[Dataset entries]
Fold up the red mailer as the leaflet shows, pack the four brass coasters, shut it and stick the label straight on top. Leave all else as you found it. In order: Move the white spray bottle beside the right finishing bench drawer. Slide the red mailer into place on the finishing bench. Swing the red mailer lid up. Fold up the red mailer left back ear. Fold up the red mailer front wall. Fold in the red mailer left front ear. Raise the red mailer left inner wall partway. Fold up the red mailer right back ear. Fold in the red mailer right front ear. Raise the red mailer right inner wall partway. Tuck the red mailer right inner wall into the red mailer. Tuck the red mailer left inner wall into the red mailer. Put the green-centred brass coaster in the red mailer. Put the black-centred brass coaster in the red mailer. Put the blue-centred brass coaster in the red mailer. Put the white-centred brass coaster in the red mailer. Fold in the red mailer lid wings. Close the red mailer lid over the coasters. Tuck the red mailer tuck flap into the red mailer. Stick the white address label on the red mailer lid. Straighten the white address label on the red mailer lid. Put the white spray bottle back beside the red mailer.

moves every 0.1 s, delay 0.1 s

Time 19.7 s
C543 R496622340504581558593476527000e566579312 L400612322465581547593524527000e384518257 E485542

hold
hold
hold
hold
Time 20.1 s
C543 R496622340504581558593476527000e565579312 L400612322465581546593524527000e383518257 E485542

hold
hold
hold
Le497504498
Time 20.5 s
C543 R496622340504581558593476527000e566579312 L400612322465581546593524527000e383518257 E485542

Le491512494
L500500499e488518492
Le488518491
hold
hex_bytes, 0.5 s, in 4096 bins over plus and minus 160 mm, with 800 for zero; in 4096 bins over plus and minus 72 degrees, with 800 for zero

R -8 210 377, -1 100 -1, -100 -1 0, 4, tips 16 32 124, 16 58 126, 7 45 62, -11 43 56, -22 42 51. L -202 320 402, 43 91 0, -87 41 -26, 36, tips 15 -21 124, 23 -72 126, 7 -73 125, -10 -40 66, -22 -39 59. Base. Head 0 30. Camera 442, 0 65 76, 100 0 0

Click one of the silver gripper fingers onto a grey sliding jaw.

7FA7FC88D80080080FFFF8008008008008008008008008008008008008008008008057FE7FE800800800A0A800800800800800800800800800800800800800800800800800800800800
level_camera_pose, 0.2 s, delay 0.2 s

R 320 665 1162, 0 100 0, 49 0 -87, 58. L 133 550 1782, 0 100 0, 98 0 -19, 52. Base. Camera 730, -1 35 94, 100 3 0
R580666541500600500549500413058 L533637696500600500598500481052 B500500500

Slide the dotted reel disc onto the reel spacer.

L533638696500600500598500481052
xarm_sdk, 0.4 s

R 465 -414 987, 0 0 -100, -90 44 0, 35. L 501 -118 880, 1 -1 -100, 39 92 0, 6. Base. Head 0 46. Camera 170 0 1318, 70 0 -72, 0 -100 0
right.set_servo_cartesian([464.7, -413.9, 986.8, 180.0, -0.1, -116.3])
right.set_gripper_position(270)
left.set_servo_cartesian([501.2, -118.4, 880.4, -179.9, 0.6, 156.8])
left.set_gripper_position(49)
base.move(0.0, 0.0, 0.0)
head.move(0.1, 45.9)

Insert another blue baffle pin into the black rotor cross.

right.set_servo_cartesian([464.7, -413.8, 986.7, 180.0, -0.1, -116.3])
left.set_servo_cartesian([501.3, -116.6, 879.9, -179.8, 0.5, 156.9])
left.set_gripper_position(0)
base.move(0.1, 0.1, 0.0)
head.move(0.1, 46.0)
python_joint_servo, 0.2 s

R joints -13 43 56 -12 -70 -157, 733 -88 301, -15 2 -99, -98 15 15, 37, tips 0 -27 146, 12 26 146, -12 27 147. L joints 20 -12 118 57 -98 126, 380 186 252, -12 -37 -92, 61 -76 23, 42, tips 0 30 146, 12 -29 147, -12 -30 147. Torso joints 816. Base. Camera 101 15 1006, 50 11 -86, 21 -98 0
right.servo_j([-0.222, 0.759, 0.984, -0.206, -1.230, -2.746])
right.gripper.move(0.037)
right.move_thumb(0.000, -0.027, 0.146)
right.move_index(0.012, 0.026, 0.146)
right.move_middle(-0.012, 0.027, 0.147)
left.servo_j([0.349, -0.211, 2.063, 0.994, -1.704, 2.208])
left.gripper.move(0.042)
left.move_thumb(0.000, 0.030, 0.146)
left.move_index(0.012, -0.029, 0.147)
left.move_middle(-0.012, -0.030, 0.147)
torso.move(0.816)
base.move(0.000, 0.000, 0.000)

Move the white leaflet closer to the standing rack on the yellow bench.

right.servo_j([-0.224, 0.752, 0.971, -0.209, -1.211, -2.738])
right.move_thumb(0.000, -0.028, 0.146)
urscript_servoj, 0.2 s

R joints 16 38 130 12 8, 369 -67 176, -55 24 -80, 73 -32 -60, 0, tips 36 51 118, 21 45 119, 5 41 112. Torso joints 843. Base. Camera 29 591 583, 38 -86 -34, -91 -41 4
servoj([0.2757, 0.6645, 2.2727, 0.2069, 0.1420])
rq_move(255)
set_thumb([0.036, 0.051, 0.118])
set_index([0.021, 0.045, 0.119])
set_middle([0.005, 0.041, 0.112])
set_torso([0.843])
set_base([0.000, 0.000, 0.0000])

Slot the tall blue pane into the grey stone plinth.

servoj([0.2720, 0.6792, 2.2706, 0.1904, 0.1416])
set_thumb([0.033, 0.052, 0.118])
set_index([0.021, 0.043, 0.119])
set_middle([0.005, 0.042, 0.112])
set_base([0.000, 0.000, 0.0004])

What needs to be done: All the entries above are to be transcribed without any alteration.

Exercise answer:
Fold up the red mailer as the leaflet shows, pack the four brass coasters, shut it and stick the label straight on top. Leave all else as you found it. In order: Move the white spray bottle beside the right finishing bench drawer. Slide the red mailer into place on the finishing bench. Swing the red mailer lid up. Fold up the red mailer left back ear. Fold up the red mailer front wall. Fold in the red mailer left front ear. Raise the red mailer left inner wall partway. Fold up the red mailer right back ear. Fold in the red mailer right front ear. Raise the red mailer right inner wall partway. Tuck the red mailer right inner wall into the red mailer. Tuck the red mailer left inner wall into the red mailer. Put the green-centred brass coaster in the red mailer. Put the black-centred brass coaster in the red mailer. Put the blue-centred brass coaster in the red mailer. Put the white-centred brass coaster in the red mailer. Fold in the red mailer lid wings. Close the red mailer lid over the coasters. Tuck the red mailer tuck flap into the red mailer. Stick the white address label on the red mailer lid. Straighten the white address label on the red mailer lid. Put the white spray bottle back beside the red mailer.

moves every 0.1 s, delay 0.1 s

Time 19.7 s
C543 R496622340504581558593476527000e566579312 L400612322465581547593524527000e384518257 E485542

hold
hold
hold
hold
Time 20.1 s
C543 R496622340504581558593476527000e565579312 L400612322465581546593524527000e383518257 E485542

hold
hold
hold
Le497504498
Time 20.5 s
C543 R496622340504581558593476527000e566579312 L400612322465581546593524527000e383518257 E485542

Le491512494
L500500499e488518492
Le488518491
hold
hex_bytes, 0.5 s, in 4096 bins over plus and minus 160 mm, with 800 for zero; in 4096 bins over plus and minus 72 degrees, with 800 for zero

R -8 210 377, -1 100 -1, -100 -1 0, 4, tips 16 32 124, 16 58 126, 7 45 62, -11 43 56, -22 42 51. L -202 320 402, 43 91 0, -87 41 -26, 36, tips 15 -21 124, 23 -72 126, 7 -73 125, -10 -40 66, -22 -39 59. Base. Head 0 30. Camera 442, 0 65 76, 100 0 0

Click one of the silver gripper fingers onto a grey sliding jaw.

7FA7FC88D80080080FFFF8008008008008008008008008008008008008008008008057FE7FE800800800A0A800800800800800800800800800800800800800800800800800800800800
level_camera_pose, 0.2 s, delay 0.2 s

R 320 665 1162, 0 100 0, 49 0 -87, 58. L 133 550 1782, 0 100 0, 98 0 -19, 52. Base. Camera 730, -1 35 94, 100 3 0
R580666541500600500549500413058 L533637696500600500598500481052 B500500500

Slide the dotted reel disc onto the reel spacer.

L533638696500600500598500481052
xarm_sdk, 0.4 s

R 465 -414 987, 0 0 -100, -90 44 0, 35. L 501 -118 880, 1 -1 -100, 39 92 0, 6. Base. Head 0 46. Camera 170 0 1318, 70 0 -72, 0 -100 0
right.set_servo_cartesian([464.7, -413.9, 986.8, 180.0, -0.1, -116.3])
right.set_gripper_position(270)
left.set_servo_cartesian([501.2, -118.4, 880.4, -179.9, 0.6, 156.8])
left.set_gripper_position(49)
base.move(0.0, 0.0, 0.0)
head.move(0.1, 45.9)

Insert another blue baffle pin into the black rotor cross.

right.set_servo_cartesian([464.7, -413.8, 986.7, 180.0, -0.1, -116.3])
left.set_servo_cartesian([501.3, -116.6, 879.9, -179.8, 0.5, 156.9])
left.set_gripper_position(0)
base.move(0.1, 0.1, 0.0)
head.move(0.1, 46.0)
python_joint_servo, 0.2 s

R joints -13 43 56 -12 -70 -157, 733 -88 301, -15 2 -99, -98 15 15, 37, tips 0 -27 146, 12 26 146, -12 27 147. L joints 20 -12 118 57 -98 126, 380 186 252, -12 -37 -92, 61 -76 23, 42, tips 0 30 146, 12 -29 147, -12 -30 147. Torso joints 816. Base. Camera 101 15 1006, 50 11 -86, 21 -98 0
right.servo_j([-0.222, 0.759, 0.984, -0.206, -1.230, -2.746])
right.gripper.move(0.037)
right.move_thumb(0.000, -0.027, 0.146)
right.move_index(0.012, 0.026, 0.146)
right.move_middle(-0.012, 0.027, 0.147)
left.servo_j([0.349, -0.211, 2.063, 0.994, -1.704, 2.208])
left.gripper.move(0.042)
left.move_thumb(0.000, 0.030, 0.146)
left.move_index(0.012, -0.029, 0.147)
left.move_middle(-0.012, -0.030, 0.147)
torso.move(0.816)
base.move(0.000, 0.000, 0.000)

Move the white leaflet closer to the standing rack on the yellow bench.

right.servo_j([-0.224, 0.752, 0.971, -0.209, -1.211, -2.738])
right.move_thumb(0.000, -0.028, 0.146)
urscript_servoj, 0.2 s

R joints 16 38 130 12 8, 369 -67 176, -55 24 -80, 73 -32 -60, 0, tips 36 51 118, 21 45 119, 5 41 112. Torso joints 843. Base. Camera 29 591 583, 38 -86 -34, -91 -41 4
servoj([0.2757, 0.6645, 2.2727, 0.2069, 0.1420])
rq_move(255)
set_thumb([0.036, 0.051, 0.118])
set_index([0.021, 0.045, 0.119])
set_middle([0.005, 0.041, 0.112])
set_torso([0.843])
set_base([0.000, 0.000, 0.0000])

Slot the tall blue pane into the grey stone plinth.

servoj([0.2720, 0.6792, 2.2706, 0.1904, 0.1416])
set_thumb([0.033, 0.052, 0.118])
set_index([0.021, 0.043, 0.119])
set_middle([0.005, 0.042, 0.112])
set_base([0.000, 0.000, 0.0004])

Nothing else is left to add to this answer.